Meski lahan telah disiapkan, proyek strategis tersebut hingga kini belum beranjak dari tahap pengajuan lelang.
PSEL sendiri merupakan bagian dari program nasional yang didorong pemerintahan Presiden Prabowo Subianto sebagai solusi jangka panjang persoalan sampah di daerah perkotaan dan kawasan industri.
Namun, untuk Kabupaten Bekasi, realisasinya belum bisa dimulai dalam waktu dekat.
Sekretaris Dinas Lingkungan Hidup (DLH) Kabupaten Bekasi, Sukmawatty Karnahadijat, menjelaskan bahwa rencana groundbreaking pada Maret 2026 seperti yang disampaikan Menteri Lingkungan Hidup tidak berlaku untuk wilayah Kabupaten Bekasi.
“Kami masih menunggu informasi resmi dari Kementerian Lingkungan Hidup. Secara administrasi, Pemerintah Kabupaten Bekasi sudah mengajukan untuk ikut program PSEL, tapi prosesnya belum sampai ke tahap lelang,” ujar Sukmawatty dalam keterangannya dikutip Jum’at (6/3/2026).

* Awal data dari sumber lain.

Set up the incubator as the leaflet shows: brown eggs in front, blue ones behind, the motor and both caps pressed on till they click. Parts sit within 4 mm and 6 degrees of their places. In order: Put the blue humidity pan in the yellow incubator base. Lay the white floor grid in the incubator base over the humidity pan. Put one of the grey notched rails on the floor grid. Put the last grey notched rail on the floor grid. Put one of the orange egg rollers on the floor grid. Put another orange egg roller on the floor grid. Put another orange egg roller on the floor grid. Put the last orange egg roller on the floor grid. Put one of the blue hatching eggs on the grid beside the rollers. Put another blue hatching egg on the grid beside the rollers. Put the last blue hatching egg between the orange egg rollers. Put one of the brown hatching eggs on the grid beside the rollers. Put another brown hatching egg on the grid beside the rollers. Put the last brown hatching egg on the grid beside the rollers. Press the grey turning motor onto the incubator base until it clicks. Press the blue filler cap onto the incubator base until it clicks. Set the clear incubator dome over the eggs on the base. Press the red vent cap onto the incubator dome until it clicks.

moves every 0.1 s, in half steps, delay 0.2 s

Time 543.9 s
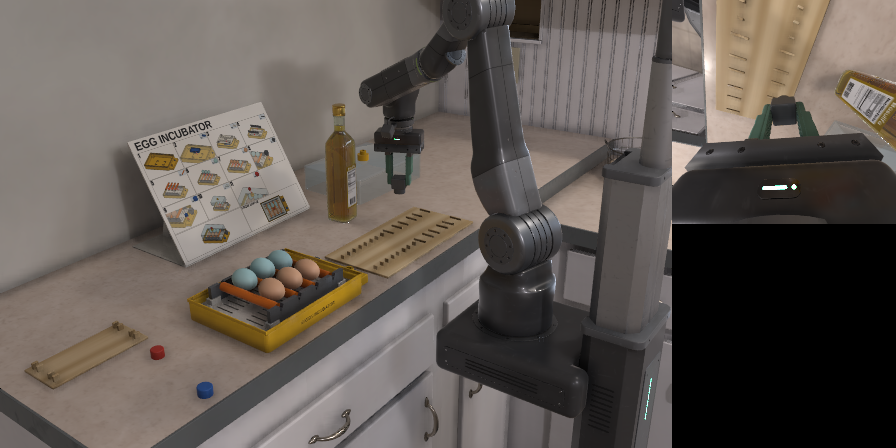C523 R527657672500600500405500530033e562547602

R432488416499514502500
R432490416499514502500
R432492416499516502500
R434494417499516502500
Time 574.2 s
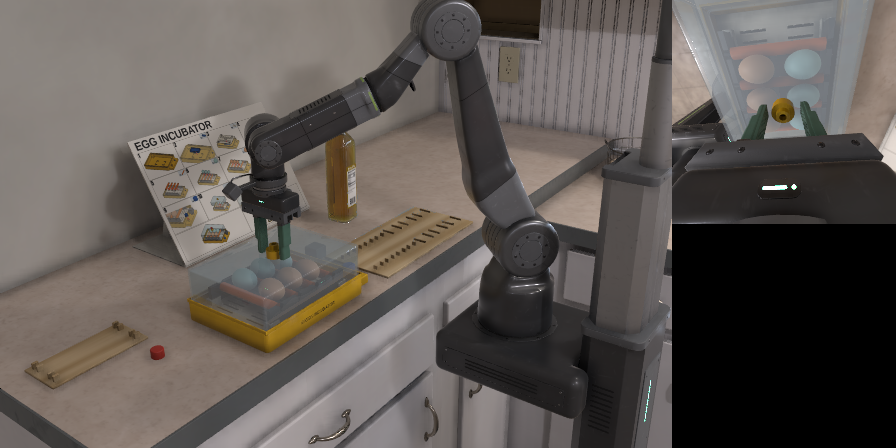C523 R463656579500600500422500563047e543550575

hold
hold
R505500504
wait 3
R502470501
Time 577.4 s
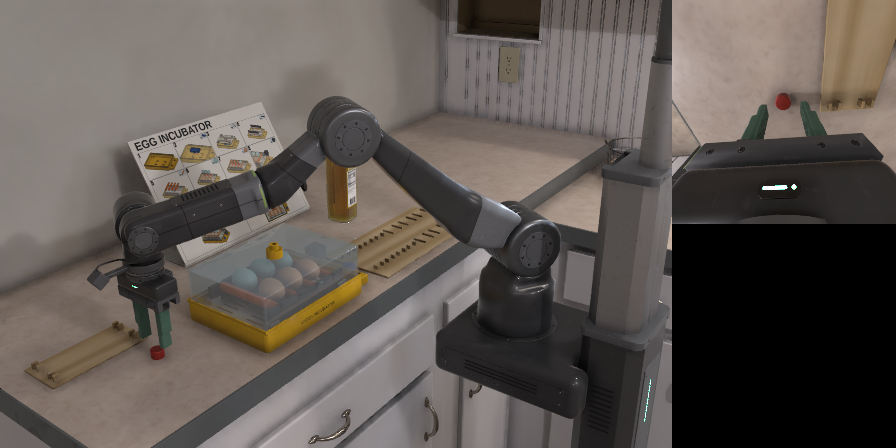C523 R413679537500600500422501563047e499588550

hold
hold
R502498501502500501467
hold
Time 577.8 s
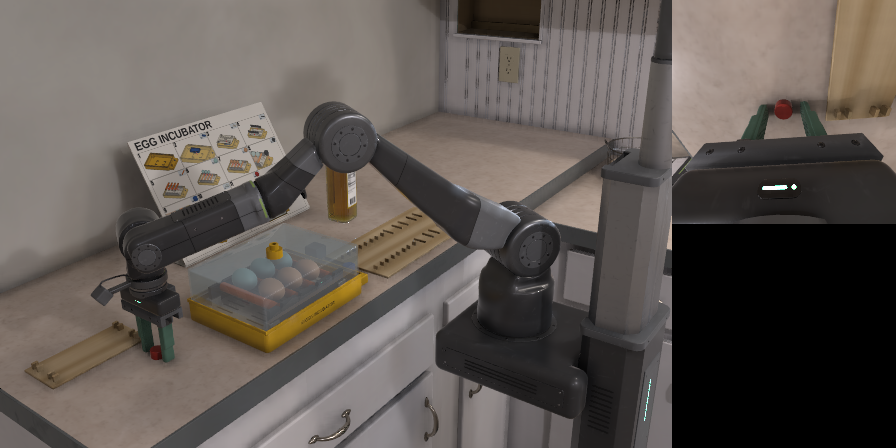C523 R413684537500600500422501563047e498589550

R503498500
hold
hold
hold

Ia menegaskan, daerah yang akan melakukan peletakan batu pertama dalam waktu dekat adalah wilayah yang proses lelangnya telah rampung.
Saat ini, baru empat kota yang dinyatakan siap, yakni Denpasar, Kota Bekasi, Bogor, dan Yogyakarta.
“Groundbreaking itu untuk daerah yang sudah lelang. Kabupaten Bekasi masih dalam tahap pengajuan. Bekasi yang dimaksud kemungkinan besar adalah Kota Bekasi,” jelasnya.
Meski masih terkendala di tahap administrasi, Pemkab Bekasi memastikan kesiapan lahan untuk proyek tersebut.
Sukmawatty menyebut, lahan seluas lima hektare di kawasan TPA Burangkeng telah disiapkan untuk pembangunan PSEL.
“Lahan sudah tersedia lima hektare. Pemadatan nanti dilakukan oleh pemenang lelang. Pemerintah daerah posisinya sebagai penerima manfaat, baik dari sisi lingkungan maupun ekonomi,” katanya.
Ia juga menambahkan, target pembangunan fisik memang diarahkan mulai Maret, namun realisasi di lapangan sangat bergantung pada selesainya proses lelang di tingkat pusat.
Terkait pengelolaan dan kesiapan sumber daya manusia (SDM) ketika PSEL mulai beroperasi, DLH menyebut mekanismenya akan mengikuti skema kerja sama dengan pihak pemenang lelang.
“Untuk SDM akan menyesuaikan dengan skema operasional. Prinsipnya, daerah tetap dilibatkan,” ujar Sukmawatty.
Sementara itu, Anggota Komisi III DPRD Kabupaten Bekasi, Saeful Islam, meminta pemerintah daerah tidak hanya menunggu proses di tingkat pusat.
Menurutnya, persoalan sampah di Kabupaten Bekasi sudah berada pada fase yang mengkhawatirkan.
“PSEL ini kebutuhan mendesak, bukan sekadar wacana. Pemkab harus aktif mengawal proses lelang dan berkomunikasi intens dengan kementerian terkait,” tegasnya.
Ia menilai, keterlambatan realisasi PSEL akan berdampak langsung pada semakin terbatasnya daya tampung TPA Burangkeng dan meningkatnya risiko pencemaran lingkungan.
“Kalau terus molor, bebannya ke masyarakat. Ini harus jadi prioritas bersama,” pungkasnya.